While the PBoC doesn’t play directly in the world liquidity sea, it has dammed a major tributary and has inserted massive reverse flow pumps into the pool. As a result, the players along that tributary have not only stopped the flow of liquidity into the world sea, but in order to replenish their own liquidity which has run dry, they are pulling cash out of world markets that they had previously pumped in. These institutions are largely insolvent. The reverse flows going back into China aren’t likely to turn back toward the rest of the world again anytime soon unless the PBoC relents and prints money.
As it grew its balance sheet, the PBoC in the past provided funds to the world cash pool indirectly via its shadow financial institutions. This year it pulled the punch bowl. It shrunk its balance sheet early in the year, then has grown it by only 1.3% since April, hardly enough to prop up massive overhangs of bad loans in both the banks and shadow financial system. Its assets remain below the peak levels reached early in the year.
The Fed and BoJ are still furiously pumping cash into the world pool, and markets were responding accordingly until the last few weeks, or at least the equities markets were. However, the European banks have been pulling funds out of the pool to repay loans from the ECB. Some of them who did not want the funds originally but were forced to take them, had bought Treasuries. When the ECB opened the repayment window early this year the banks liquidated the Treasuries they had bought with the funds. Others sold other sovereign bonds they had bought. Still others who had reached for yield in emerging markets began selling those securities. The process began to snowball over the past few weeks.
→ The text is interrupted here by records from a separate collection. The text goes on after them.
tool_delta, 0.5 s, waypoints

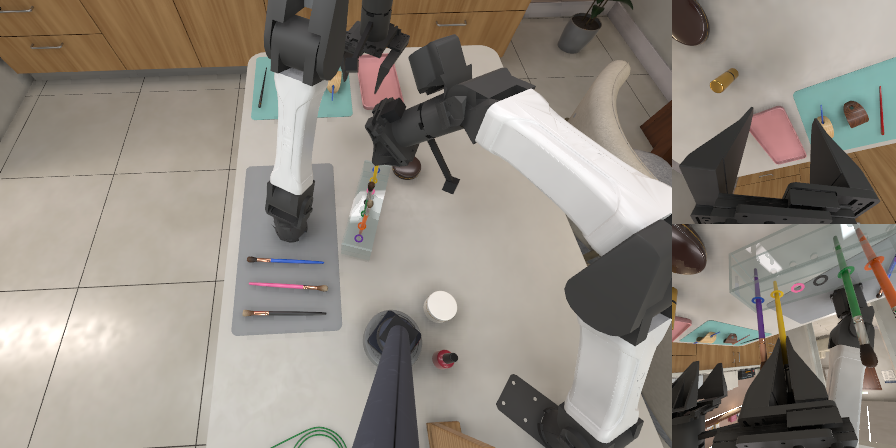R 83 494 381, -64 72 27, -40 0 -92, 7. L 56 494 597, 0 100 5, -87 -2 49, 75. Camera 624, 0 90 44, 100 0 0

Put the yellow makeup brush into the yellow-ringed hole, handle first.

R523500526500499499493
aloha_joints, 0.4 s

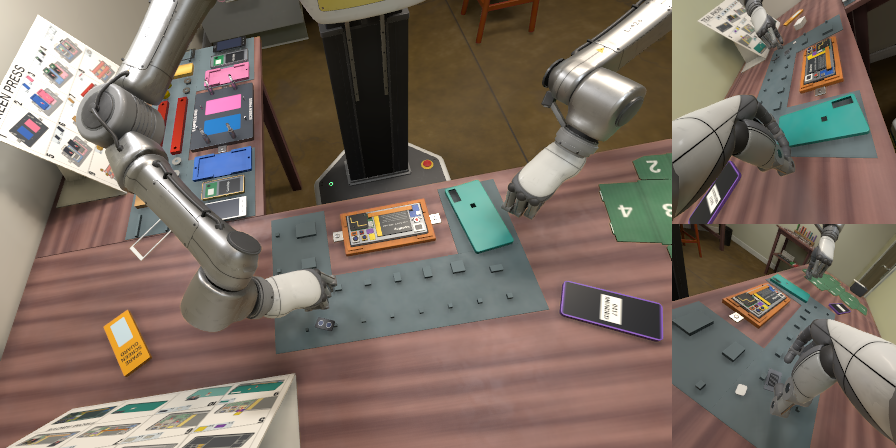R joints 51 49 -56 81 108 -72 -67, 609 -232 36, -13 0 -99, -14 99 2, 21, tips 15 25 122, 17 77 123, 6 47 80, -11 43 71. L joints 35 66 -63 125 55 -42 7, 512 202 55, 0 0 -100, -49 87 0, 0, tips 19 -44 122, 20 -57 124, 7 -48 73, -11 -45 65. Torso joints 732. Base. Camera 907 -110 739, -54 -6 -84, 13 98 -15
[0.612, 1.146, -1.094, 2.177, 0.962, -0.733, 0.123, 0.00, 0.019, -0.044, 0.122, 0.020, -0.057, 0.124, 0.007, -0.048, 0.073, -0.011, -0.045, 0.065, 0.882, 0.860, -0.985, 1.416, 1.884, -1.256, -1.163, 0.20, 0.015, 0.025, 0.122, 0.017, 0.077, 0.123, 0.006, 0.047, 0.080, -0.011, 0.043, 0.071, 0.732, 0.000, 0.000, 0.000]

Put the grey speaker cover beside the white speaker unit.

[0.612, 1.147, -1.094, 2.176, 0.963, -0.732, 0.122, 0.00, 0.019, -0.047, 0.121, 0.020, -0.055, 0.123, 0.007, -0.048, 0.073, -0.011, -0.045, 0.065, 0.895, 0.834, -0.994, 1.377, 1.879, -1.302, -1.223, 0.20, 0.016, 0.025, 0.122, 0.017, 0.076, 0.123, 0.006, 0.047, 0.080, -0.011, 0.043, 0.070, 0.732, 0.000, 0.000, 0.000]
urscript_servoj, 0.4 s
The BoE has also stopped providing funds to the pool. After growing its assets by 50% from Q4 2011 to Q4 2012, it too has stopped supplying funds to the markets.
The Fed and BoJ are the last two major central banks still adding cash to the system. They are fighting the PBoC, BoE, and ECB. Unlike the other central banks, the ECB’s money printing involved mostly loans rather than direct asset purchases. The ECB is allowing banks to pay down loans, with the resulting liquidation pressures beginning to snowball. As those loans are repaid they create liquidation pressures in world markets. It started with US Treasuries and has spread to other sovereigns and emerging markets, and last week it hit US stocks.
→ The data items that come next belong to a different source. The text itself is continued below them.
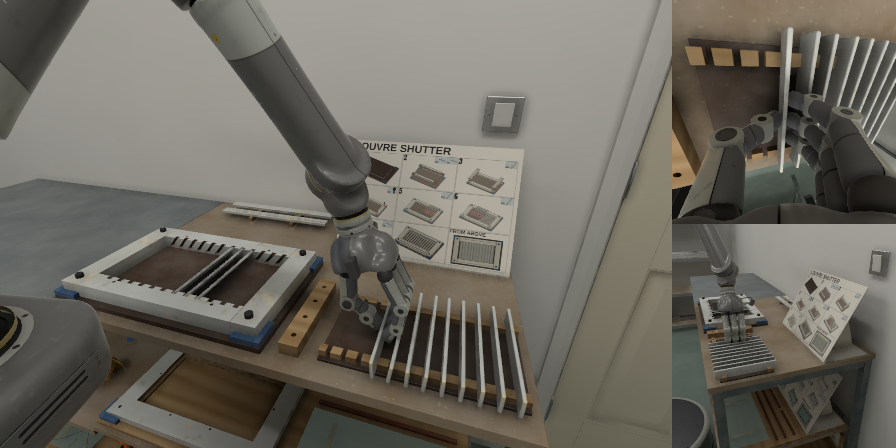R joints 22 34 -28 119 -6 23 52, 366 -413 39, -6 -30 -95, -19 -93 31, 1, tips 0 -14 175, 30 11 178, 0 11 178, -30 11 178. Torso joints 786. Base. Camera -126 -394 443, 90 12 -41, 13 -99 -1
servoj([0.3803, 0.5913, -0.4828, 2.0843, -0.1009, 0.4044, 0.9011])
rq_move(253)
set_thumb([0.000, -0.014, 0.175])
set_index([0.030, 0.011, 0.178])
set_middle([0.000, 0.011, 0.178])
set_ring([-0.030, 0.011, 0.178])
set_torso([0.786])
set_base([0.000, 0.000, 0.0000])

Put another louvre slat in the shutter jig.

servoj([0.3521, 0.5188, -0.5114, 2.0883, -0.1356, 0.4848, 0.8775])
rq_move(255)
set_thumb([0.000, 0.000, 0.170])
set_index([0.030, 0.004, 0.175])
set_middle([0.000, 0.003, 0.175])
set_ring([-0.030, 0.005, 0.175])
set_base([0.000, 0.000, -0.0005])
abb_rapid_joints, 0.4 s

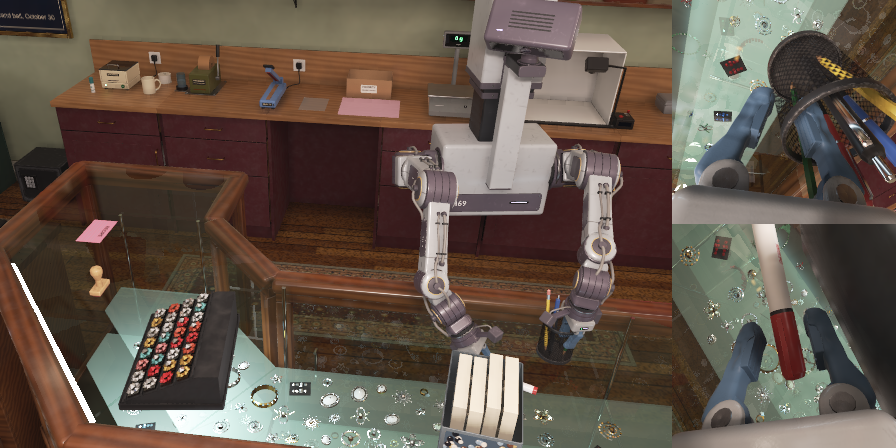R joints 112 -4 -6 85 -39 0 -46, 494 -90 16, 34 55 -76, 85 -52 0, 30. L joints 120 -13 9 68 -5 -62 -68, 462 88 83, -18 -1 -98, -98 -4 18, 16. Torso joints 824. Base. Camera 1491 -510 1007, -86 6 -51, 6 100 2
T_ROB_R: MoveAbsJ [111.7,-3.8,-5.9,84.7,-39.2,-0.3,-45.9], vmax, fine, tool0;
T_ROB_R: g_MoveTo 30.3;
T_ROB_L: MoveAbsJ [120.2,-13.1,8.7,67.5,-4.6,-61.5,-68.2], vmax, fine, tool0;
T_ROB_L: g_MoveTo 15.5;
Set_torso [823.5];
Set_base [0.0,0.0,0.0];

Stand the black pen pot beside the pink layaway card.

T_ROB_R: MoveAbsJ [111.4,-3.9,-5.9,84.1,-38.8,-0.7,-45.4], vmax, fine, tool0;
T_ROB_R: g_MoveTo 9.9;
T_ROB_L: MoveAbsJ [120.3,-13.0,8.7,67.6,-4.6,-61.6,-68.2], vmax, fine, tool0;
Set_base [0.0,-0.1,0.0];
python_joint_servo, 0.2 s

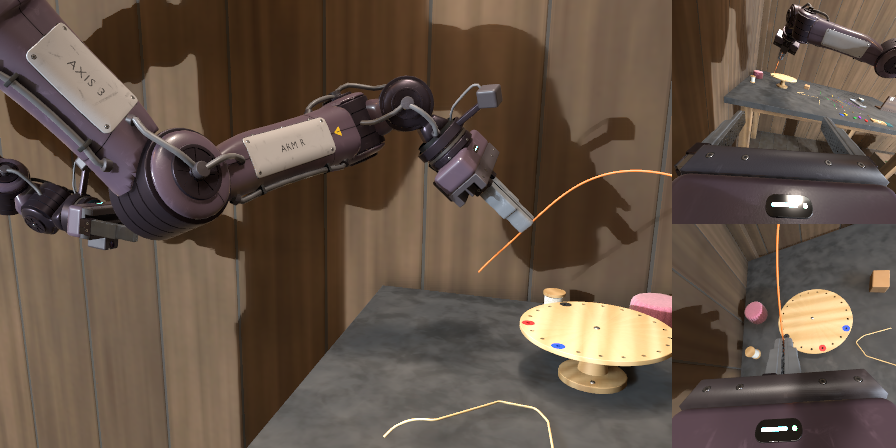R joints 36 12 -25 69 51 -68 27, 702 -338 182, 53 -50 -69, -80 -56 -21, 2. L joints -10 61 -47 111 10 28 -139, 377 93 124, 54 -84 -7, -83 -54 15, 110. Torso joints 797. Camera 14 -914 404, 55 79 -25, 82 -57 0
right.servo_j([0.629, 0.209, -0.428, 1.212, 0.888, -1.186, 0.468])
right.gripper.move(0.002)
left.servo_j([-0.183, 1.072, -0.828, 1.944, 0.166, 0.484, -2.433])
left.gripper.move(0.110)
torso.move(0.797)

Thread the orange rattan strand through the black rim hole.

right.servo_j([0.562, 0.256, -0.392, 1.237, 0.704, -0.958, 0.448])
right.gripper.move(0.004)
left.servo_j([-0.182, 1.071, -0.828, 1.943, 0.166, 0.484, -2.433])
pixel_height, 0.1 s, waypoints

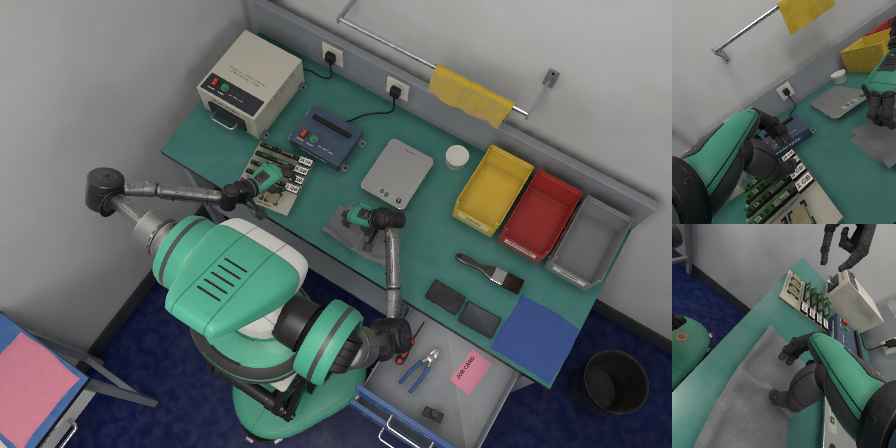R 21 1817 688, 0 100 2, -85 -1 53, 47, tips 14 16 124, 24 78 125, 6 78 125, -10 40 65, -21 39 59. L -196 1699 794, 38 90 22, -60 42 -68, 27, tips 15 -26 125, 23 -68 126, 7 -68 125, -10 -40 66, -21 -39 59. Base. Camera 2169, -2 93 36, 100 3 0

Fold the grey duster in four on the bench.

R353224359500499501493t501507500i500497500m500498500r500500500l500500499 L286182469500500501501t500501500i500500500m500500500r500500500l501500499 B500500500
Central banks working at cross purposes have generated liquidity crosscurrents that have buffeted the markets in recent months. Those crosscurrents are likely to turn more difficult to navigate as the Fed begins to wind down QE, assuming it does what Bernanke said that it would do. But until that happens, there should still be net liquidity growth overall as the Fed and BoJ continue to pump. It depends on just how bad things become in China and just how much selling and asset price decline the PBoC is willing to tolerate. China holds massive stores of assets around the world including US Treasuries, and it’s not clear how much pain it is willing and able to bear. It’s also not clear how much difference it will make if the PBoC does decide to print money.
As the world’s Last Ponzi Game Standing, the US is likely to see most of the benefit of whatever positive liquidity flows remain, particularly in equities where most of the recent funding has headed. The cross currents of liquidation will make the seas far more choppy and treacherous to navigate, fun for traders who strictly trade the charts both long and short, but longer term investors probably won’t be able to keep their ships afloat. Contributed by Lee Adler, of The Wall Street Examiner.